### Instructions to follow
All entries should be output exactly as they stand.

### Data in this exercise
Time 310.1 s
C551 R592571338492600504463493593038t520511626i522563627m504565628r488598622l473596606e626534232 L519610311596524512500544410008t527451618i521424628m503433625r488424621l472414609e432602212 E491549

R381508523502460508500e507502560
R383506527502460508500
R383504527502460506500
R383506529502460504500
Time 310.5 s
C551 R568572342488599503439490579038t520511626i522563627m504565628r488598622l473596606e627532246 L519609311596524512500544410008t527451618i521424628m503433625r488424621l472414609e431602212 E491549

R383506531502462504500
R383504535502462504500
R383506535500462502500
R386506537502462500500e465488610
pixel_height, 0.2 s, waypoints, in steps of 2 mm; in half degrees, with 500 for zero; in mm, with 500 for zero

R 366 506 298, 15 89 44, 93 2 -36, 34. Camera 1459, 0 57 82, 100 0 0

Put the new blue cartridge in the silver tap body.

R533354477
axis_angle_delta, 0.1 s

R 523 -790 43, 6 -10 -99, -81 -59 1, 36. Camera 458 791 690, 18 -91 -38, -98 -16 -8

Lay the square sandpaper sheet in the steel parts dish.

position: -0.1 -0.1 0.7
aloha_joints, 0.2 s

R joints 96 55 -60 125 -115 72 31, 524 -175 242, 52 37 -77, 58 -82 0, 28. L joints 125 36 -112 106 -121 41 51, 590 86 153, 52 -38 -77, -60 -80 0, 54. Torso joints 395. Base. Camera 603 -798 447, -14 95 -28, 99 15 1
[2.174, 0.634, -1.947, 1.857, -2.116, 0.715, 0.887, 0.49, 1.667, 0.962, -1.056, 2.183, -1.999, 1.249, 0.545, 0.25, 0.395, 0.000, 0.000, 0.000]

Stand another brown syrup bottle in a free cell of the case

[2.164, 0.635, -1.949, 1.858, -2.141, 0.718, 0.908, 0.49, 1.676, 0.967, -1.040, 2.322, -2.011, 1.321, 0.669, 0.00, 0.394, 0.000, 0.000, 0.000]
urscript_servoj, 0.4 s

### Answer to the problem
Time 310.1 s
C551 R592571338492600504463493593038t520511626i522563627m504565628r488598622l473596606e626534232 L519610311596524512500544410008t527451618i521424628m503433625r488424621l472414609e432602212 E491549

R381508523502460508500e507502560
R383506527502460508500
R383504527502460506500
R383506529502460504500
Time 310.5 s
C551 R568572342488599503439490579038t520511626i522563627m504565628r488598622l473596606e627532246 L519609311596524512500544410008t527451618i521424628m503433625r488424621l472414609e431602212 E491549

R383506531502462504500
R383504535502462504500
R383506535500462502500
R386506537502462500500e465488610
pixel_height, 0.2 s, waypoints, in steps of 2 mm; in half degrees, with 500 for zero; in mm, with 500 for zero

R 366 506 298, 15 89 44, 93 2 -36, 34. Camera 1459, 0 57 82, 100 0 0

Put the new blue cartridge in the silver tap body.

R533354477
axis_angle_delta, 0.1 s

R 523 -790 43, 6 -10 -99, -81 -59 1, 36. Camera 458 791 690, 18 -91 -38, -98 -16 -8

Lay the square sandpaper sheet in the steel parts dish.

position: -0.1 -0.1 0.7
aloha_joints, 0.2 s

R joints 96 55 -60 125 -115 72 31, 524 -175 242, 52 37 -77, 58 -82 0, 28. L joints 125 36 -112 106 -121 41 51, 590 86 153, 52 -38 -77, -60 -80 0, 54. Torso joints 395. Base. Camera 603 -798 447, -14 95 -28, 99 15 1
[2.174, 0.634, -1.947, 1.857, -2.116, 0.715, 0.887, 0.49, 1.667, 0.962, -1.056, 2.183, -1.999, 1.249, 0.545, 0.25, 0.395, 0.000, 0.000, 0.000]

Stand another brown syrup bottle in a free cell of the case

[2.164, 0.635, -1.949, 1.858, -2.141, 0.718, 0.908, 0.49, 1.676, 0.967, -1.040, 2.322, -2.011, 1.321, 0.669, 0.00, 0.394, 0.000, 0.000, 0.000]
urscript_servoj, 0.4 s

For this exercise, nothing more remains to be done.